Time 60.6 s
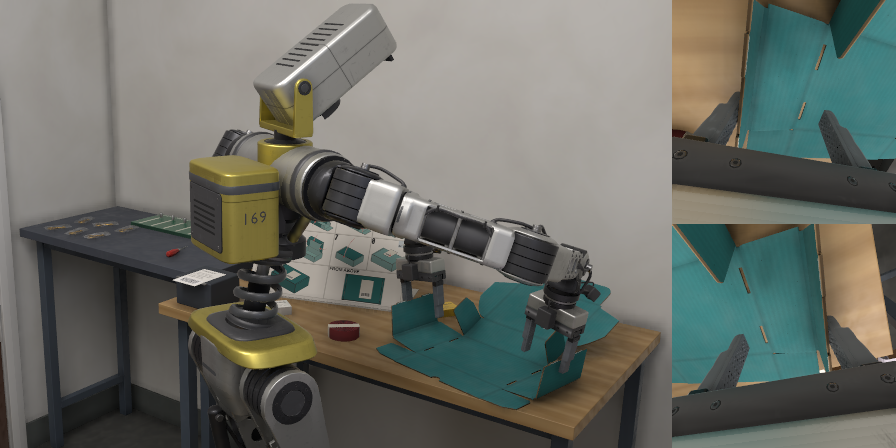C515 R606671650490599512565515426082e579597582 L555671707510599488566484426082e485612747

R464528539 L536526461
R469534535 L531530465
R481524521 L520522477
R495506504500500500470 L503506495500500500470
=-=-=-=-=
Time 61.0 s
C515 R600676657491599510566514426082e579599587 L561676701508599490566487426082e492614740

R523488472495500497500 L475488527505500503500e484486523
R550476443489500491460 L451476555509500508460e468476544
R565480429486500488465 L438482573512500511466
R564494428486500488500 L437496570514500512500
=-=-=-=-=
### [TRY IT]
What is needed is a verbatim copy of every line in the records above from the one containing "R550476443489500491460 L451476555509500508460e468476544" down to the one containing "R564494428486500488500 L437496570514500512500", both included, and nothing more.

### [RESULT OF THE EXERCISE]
R550476443489500491460 L451476555509500508460e468476544
R565480429486500488465 L438482573512500511466
R564494428486500488500 L437496570514500512500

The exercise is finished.